One of the few to openly question the probity of the various land transactions, inflated valuations of the landholdings, and apparent conflicts of interest was Richard Sleath (1863–1922). Allegations were made by Sleath and two colleagues, Ferguson and Carroll. The three sat on the Legislative Assembly's select committee of December 1898.

Sleath stated—under parliamentary privilege, in December 1898—that the original purchase, of the Lakelands Estate, in July 1888, was for £35,000, of which £30,000 was covered by a vendor-provided mortgage loan. He also stated that there had been two subsequent sales; one in September 1888 for £240,000, and a second sale into the float of Illawarra Harbour and Land Corporation, on 1 October 1888, for £600,000. It was with this last and highest-priced transaction, that the last official owners of the land were issued with sufficient shares in the new company, Illawarra Harbour and Land Corporation, to take a controlling interest; thus they had legally sold the land but retained effective ownership of it through a company structure, but at a higher apparent market value.

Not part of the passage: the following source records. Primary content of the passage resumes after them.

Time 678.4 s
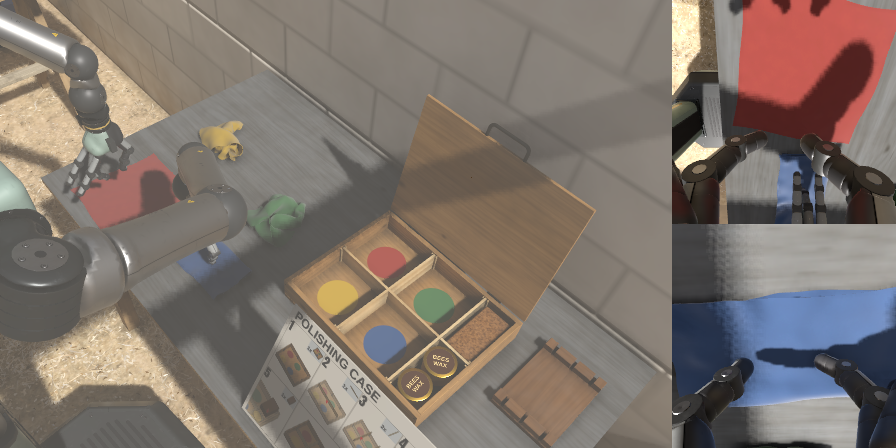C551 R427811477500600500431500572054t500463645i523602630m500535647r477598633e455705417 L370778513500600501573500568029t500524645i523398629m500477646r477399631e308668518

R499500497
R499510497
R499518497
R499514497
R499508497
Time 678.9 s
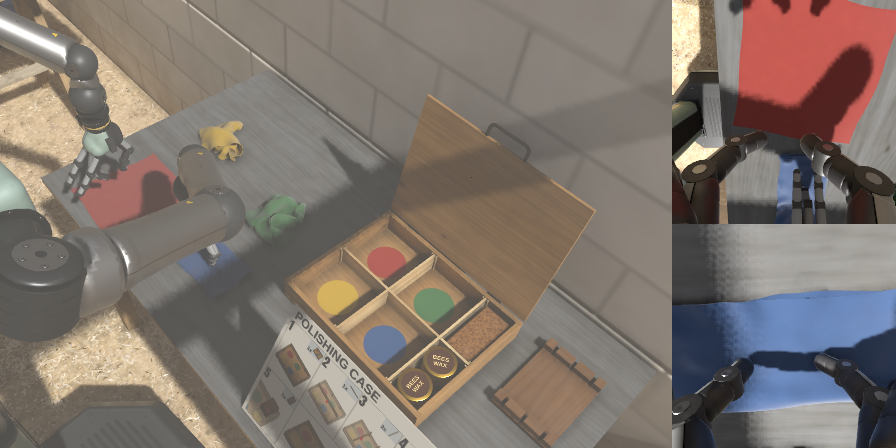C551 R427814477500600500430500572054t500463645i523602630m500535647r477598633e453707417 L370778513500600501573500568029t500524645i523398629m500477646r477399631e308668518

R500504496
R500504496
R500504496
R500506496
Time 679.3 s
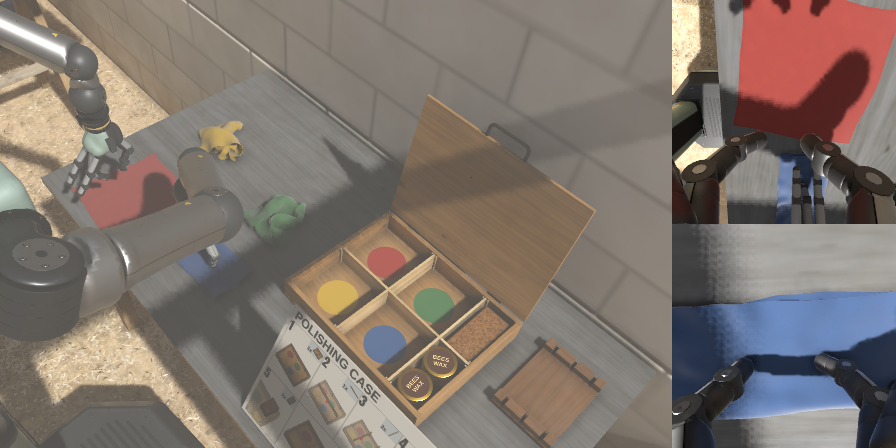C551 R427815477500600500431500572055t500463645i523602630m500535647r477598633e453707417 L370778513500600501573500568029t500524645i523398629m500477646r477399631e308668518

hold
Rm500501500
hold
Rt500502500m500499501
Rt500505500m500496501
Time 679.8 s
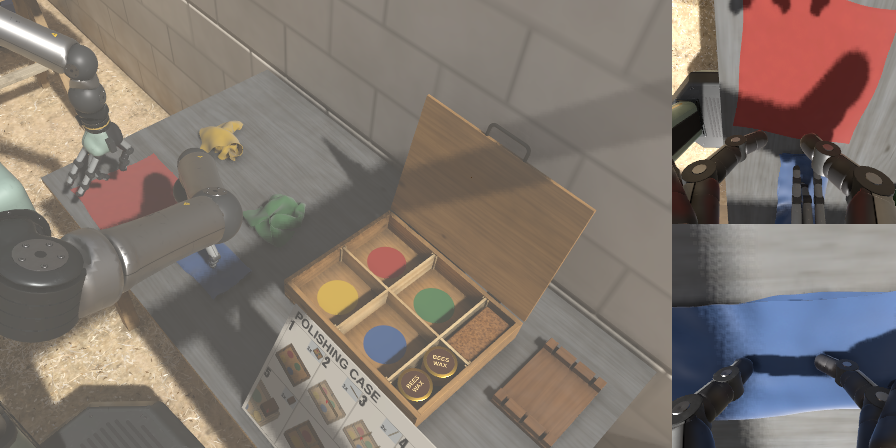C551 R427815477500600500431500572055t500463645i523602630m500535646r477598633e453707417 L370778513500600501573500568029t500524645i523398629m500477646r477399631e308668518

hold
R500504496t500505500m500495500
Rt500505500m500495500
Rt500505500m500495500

Sleath also alleged that, in July 1892, the title of the Lakelands Estate had been transferred to Benjamin Fink, at a price of 10 shillings. Fink then mortgaged it to a company, which he owned and controlled, Wallach Brothers, for £8,320. This was around the time that Fink's massive financial problems were beginning to become apparent.

In July 1894, the land had been close to being back in the hands of its former owner, Patrick Hill Osborne (1832 – 1902), who intended to subdivide it. Evidence was given at the select committee in 1898, that a sum had been owed to Osborne, causing him to begin repossessing the land, as mortgagee. Earlier in 1894, some creditors of the company—the two principals of the harbour works contractor Brand and Drybrough—had petitioned to have it wound up, so apparently the supposedly well-capitalised company was not paying all its debts. De Wolf relocated to London in the same year.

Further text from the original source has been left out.